Global Voices

Brazilians took to the streets all over the country to protest Bolsonaro's cuts to public education

From São Paulo to the Amazon, thousands of Brazilians went out on May 15 to defend public education.

Protesters in Rio de Janeiro: Our weapon is education | Image: Marianna Cartaxo / Mídia NINJA/Used with permission

On May 15, thousands of Brazilians took to the streets in all 26 states and the Federal District against the Bolsonaro government's slashing of federal funds to education that will affect dozens of universities and schools.

At the end of April, Brazil's government announced cuts of 30 percent on a so-called discretionary budget, which goes towards expenses such as electricity, water, general maintenance, and research. When considering the total federal budget for higher education, the cuts would amount to around 3,5 percent. Besides, the government has suspended funds for 3,500 publicly-funded postgraduate scholarships.

From Paulista Avenue in São Paulo, a traditional gathering spot for protests, to far away indigenous lands in Alto Rio Negro, near the border with Colombia, people went out to defend their public education. In Viçosa, Minas Gerais, a crowd of around 5,000 people marched with umbrellas under heavy rain.

Brazil has 69 federal universities and a large number of state universities, all offering undergraduate and postgraduate education completely free of tuition, and several community-oriented services such as extension courses, legal assistance offices, and hospitals.

Initially, the cuts would apply to only three federal universities, but they were later extended to the entire federal network. Bolsonaro's Education Minister Abraham Weintraub says that they're not “cuts” but a “contingency of expenses.”

Weintraub has justified the cuts because public universities are “places of mayhem.” When asked by reporters to name examples of such “mayhem,” he mentioned the presence of social movements in campuses, and “parties with naked people.”

Weintraub was appointed as minister in early April after his short-lived predecessor's administration became involved in a series of controversies. The new minister often voices rightwing conspiracy theories, such as that crack cocaine was introduced in Brazil as part of a communist plot, and that he wants to erase “cultural Marxism” from universities.

Some university deans have said that the cuts might impede them from “opening their doors” as early as the second semester of 2019. The Federal Prosecutor's Office has sent a report to the attorney general claiming the cuts violate Brazil's Constitution.

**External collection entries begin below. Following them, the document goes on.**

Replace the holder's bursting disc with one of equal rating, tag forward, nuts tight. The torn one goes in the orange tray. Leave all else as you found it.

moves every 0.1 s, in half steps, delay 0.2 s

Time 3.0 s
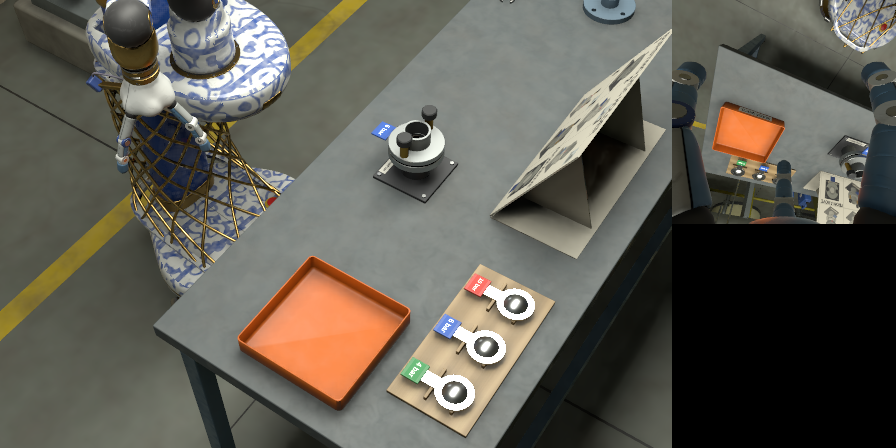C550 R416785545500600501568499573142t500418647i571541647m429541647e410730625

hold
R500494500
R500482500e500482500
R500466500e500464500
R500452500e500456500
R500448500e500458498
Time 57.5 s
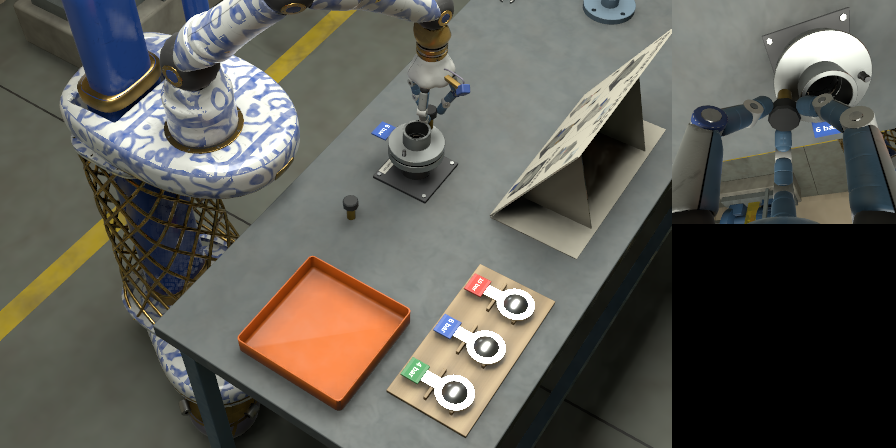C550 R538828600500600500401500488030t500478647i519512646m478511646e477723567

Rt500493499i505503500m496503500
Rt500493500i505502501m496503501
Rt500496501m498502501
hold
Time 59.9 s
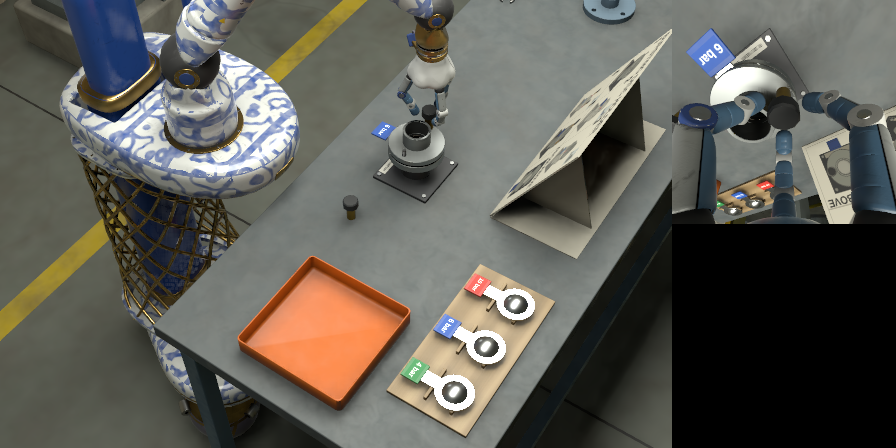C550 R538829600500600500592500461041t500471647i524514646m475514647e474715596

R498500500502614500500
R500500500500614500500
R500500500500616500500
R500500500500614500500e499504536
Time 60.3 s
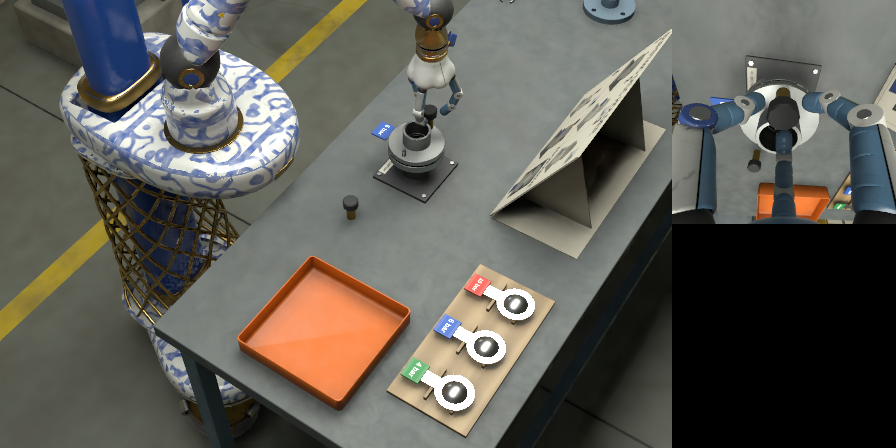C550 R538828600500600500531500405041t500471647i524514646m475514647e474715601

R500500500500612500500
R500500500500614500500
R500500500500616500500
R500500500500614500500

Researchers at the Federal University of Minas Gerais (UFMG) who study WhatsApp groups in Brazil have detected conversations around universities on that messaging app in the days following the budget cut's announcement. The study has developed a tool that monitors WhatsApp groups and is widely used by fact-checking agencies in Brazil. Lead researcher Fabrício Benevuto said on a Facebook post on May 8:

São monografias/dissertações/eventos ridicularizados por seus títulos e temas. São imagens de pessoas peladas em festas (que nem são nas universidades) e protestos e memes dizendo que os alunos das federais levam mais de 12 anos pra formar, pois só usam drogas. Claramente é um esforço orquestrado. Trabalho de profissional. Segue o mesmo estilo da campanha eleitoral. Quem financia essa fábrica de desinformação?

[The images include] monographies/dissertation/events mocked by their titles and topics. There are images of naked people in parties (that aren't even in universities) and protests and memes that say university students take 12 years to graduate because they're on drugs all the time. It's clearly an orchestrated effort. A professional's job. It's the same style of the electoral campaign. Who finances this factory of disinformation?

An article by website Ciência na Rua (“science in the streets” in Portuguese) claims that public universities produce 95 percent of scientific research in Brazil. A study by the United States’ consultancy Clarivate Analytics in 2018 points out that on the top 20 universities with the most prominent research production, 15 are part of the federal network.

On the day of the protests, Minister Weintraub was summoned to testify about the budget cuts in the lower house of Congress.

Meanwhile, Bolsonaro was in Texas, in the United States, where he met former US president George W. Bush. When asked about the protests, the president said:

É natural [que haja protesto], agora a maioria ali é militante,  não tem nada na cabeça, se perguntar 7×8 pra ele, não sabe.  Se você perguntar a fórmula da água, não sabe, não sabe nada. São uns idiotas úteis, uns imbecis, que estão sendo usados como massa de manobra de uma minoria espertalhona que compõe o núcleo de muitas universidades federais no Brasil.

It’s natural [that protests happen], now, the majority of people there are militants with nothing inside their heads. If you ask the result of 7 times 8, they won’t know. If you ask about the composition of water, they won’t know, they know nothing. They are useful idiots, imbeciles, and are being manipulated by a canny minority that commands many federal universities in Brazil.